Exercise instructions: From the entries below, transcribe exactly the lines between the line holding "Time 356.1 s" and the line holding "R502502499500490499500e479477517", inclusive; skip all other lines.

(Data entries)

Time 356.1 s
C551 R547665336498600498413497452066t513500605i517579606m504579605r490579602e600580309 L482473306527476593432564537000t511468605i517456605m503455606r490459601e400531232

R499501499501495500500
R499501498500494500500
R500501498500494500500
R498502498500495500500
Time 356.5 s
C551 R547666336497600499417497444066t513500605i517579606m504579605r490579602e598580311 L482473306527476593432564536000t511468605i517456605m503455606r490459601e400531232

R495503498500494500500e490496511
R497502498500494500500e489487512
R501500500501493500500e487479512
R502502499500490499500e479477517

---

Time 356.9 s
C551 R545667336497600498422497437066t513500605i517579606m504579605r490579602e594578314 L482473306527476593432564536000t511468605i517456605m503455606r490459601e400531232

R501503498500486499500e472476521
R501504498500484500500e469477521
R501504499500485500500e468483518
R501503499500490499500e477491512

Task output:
Time 356.1 s
C551 R547665336498600498413497452066t513500605i517579606m504579605r490579602e600580309 L482473306527476593432564537000t511468605i517456605m503455606r490459601e400531232

R499501499501495500500
R499501498500494500500
R500501498500494500500
R498502498500495500500
Time 356.5 s
C551 R547666336497600499417497444066t513500605i517579606m504579605r490579602e598580311 L482473306527476593432564536000t511468605i517456605m503455606r490459601e400531232

R495503498500494500500e490496511
R497502498500494500500e489487512
R501500500501493500500e487479512
R502502499500490499500e479477517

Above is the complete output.